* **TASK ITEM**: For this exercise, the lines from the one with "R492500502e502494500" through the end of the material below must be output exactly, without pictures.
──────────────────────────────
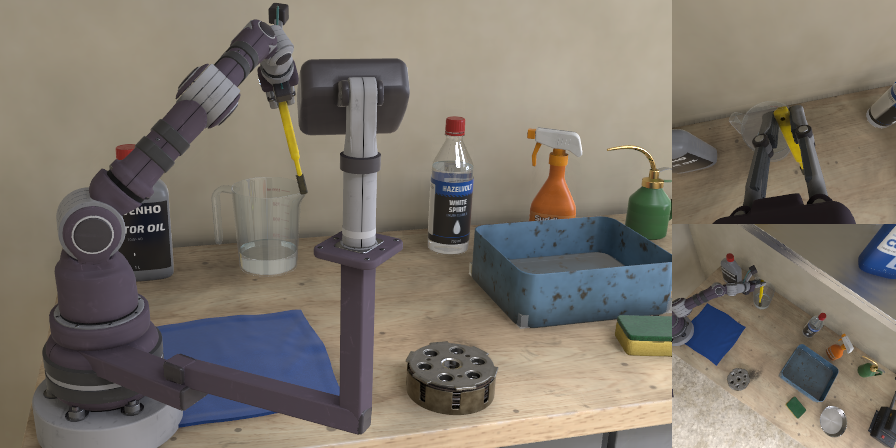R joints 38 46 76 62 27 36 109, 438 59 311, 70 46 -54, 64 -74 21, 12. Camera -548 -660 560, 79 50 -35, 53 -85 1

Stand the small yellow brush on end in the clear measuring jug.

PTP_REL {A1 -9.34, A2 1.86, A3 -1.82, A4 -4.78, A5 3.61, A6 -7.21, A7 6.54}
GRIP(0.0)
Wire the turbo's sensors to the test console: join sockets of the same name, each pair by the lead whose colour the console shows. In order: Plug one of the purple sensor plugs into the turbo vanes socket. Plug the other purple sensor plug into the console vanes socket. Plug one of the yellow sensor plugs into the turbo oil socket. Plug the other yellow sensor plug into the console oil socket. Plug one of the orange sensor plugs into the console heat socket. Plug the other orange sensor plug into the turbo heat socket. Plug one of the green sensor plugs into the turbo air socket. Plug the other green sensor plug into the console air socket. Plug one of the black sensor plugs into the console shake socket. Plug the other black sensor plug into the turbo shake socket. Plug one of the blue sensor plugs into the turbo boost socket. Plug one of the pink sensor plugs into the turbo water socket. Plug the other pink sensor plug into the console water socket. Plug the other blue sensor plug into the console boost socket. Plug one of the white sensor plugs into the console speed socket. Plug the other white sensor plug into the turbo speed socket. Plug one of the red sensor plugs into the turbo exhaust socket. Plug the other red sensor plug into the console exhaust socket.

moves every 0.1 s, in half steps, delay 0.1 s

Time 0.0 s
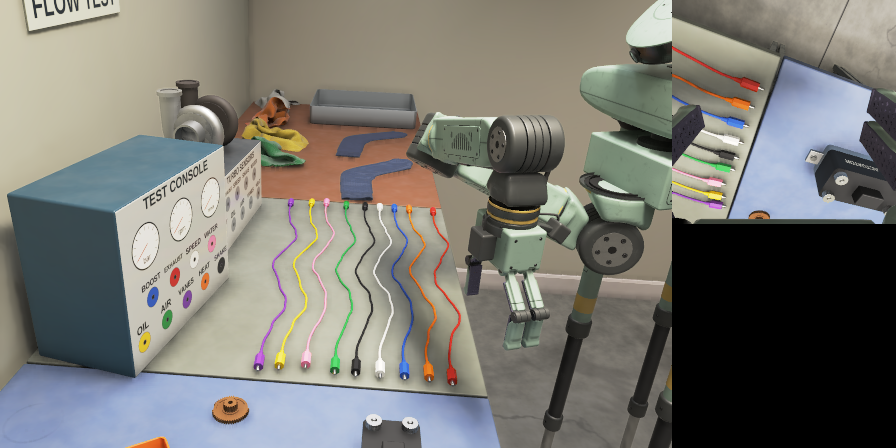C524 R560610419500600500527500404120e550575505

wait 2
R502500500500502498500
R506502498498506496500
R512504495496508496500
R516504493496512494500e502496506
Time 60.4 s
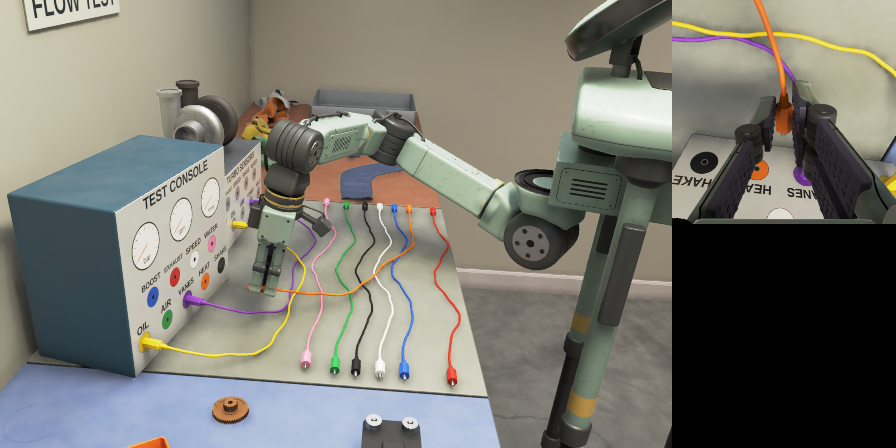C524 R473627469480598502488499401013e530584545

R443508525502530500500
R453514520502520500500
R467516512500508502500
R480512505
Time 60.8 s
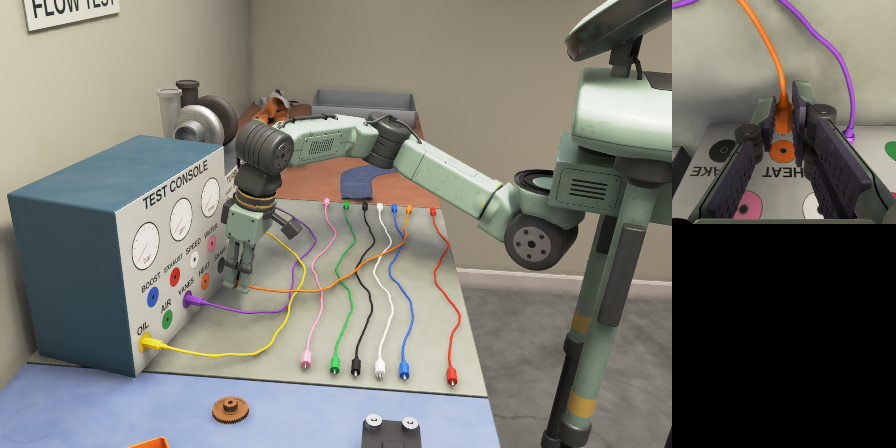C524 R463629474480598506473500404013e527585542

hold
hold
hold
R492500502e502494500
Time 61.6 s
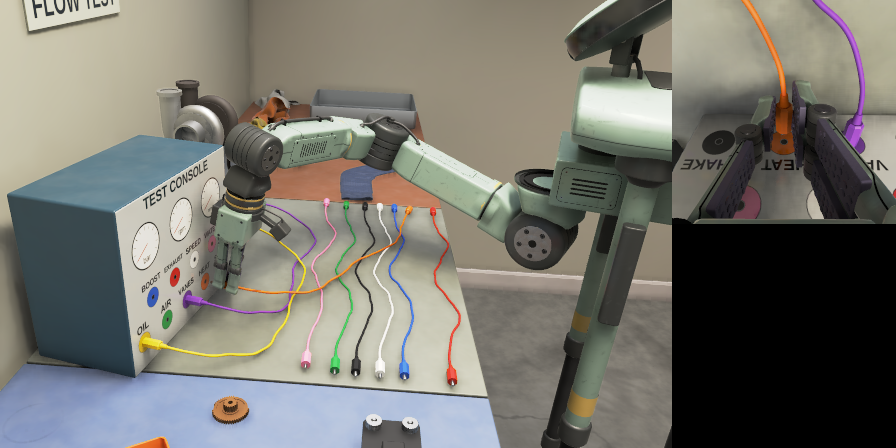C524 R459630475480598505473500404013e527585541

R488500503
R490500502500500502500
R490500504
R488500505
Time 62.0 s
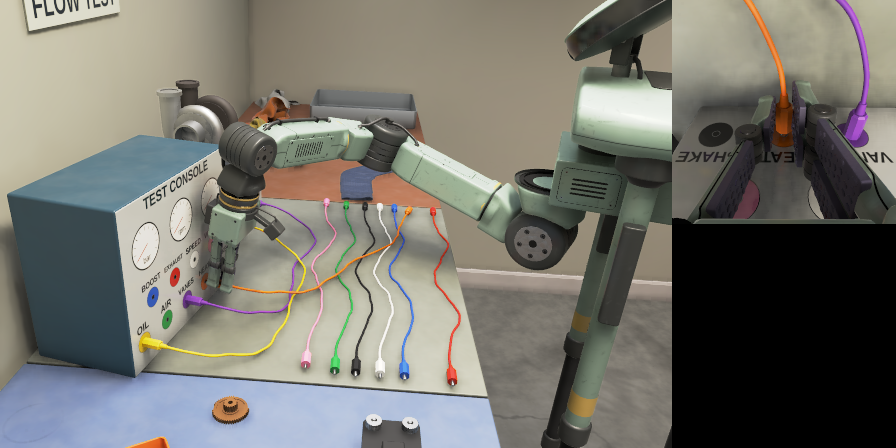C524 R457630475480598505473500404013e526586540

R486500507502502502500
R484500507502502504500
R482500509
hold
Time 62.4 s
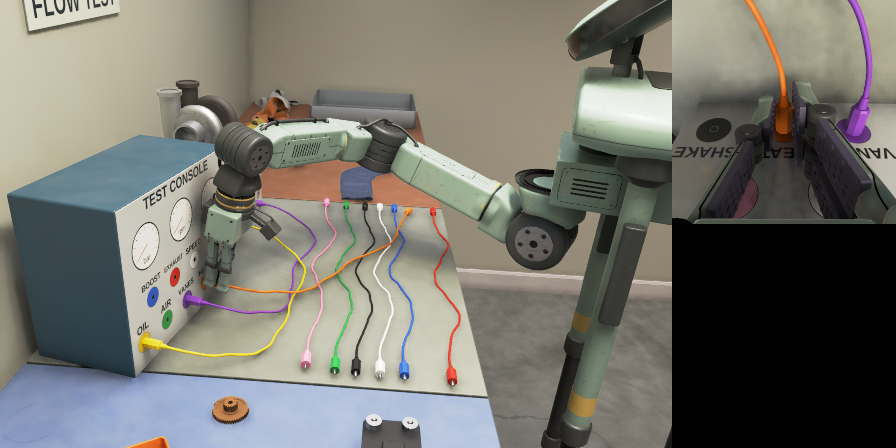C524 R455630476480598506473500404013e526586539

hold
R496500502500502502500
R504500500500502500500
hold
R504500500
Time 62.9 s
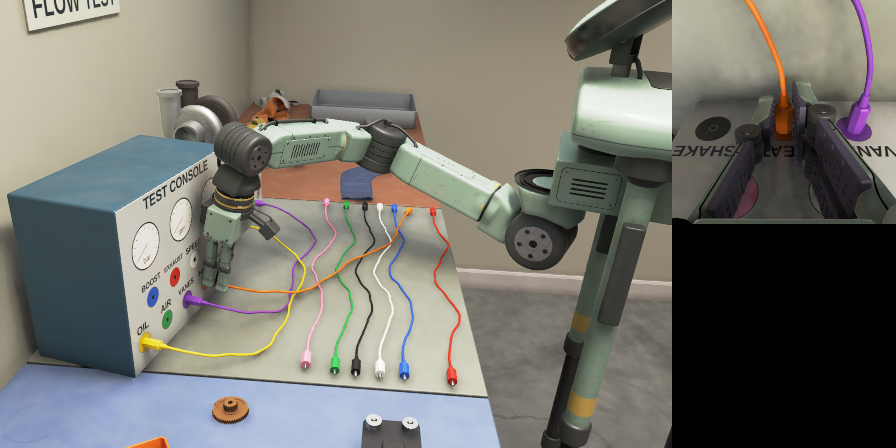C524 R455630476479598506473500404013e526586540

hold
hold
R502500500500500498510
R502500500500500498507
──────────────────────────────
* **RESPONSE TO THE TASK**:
R492500502e502494500
Time 61.6 s
C524 R459630475480598505473500404013e527585541

R488500503
R490500502500500502500
R490500504
R488500505
Time 62.0 s
C524 R457630475480598505473500404013e526586540

R486500507502502502500
R484500507502502504500
R482500509
hold
Time 62.4 s
C524 R455630476480598506473500404013e526586539

hold
R496500502500502502500
R504500500500502500500
hold
R504500500
Time 62.9 s
C524 R455630476479598506473500404013e526586540

hold
hold
R502500500500500498510
R502500500500500498507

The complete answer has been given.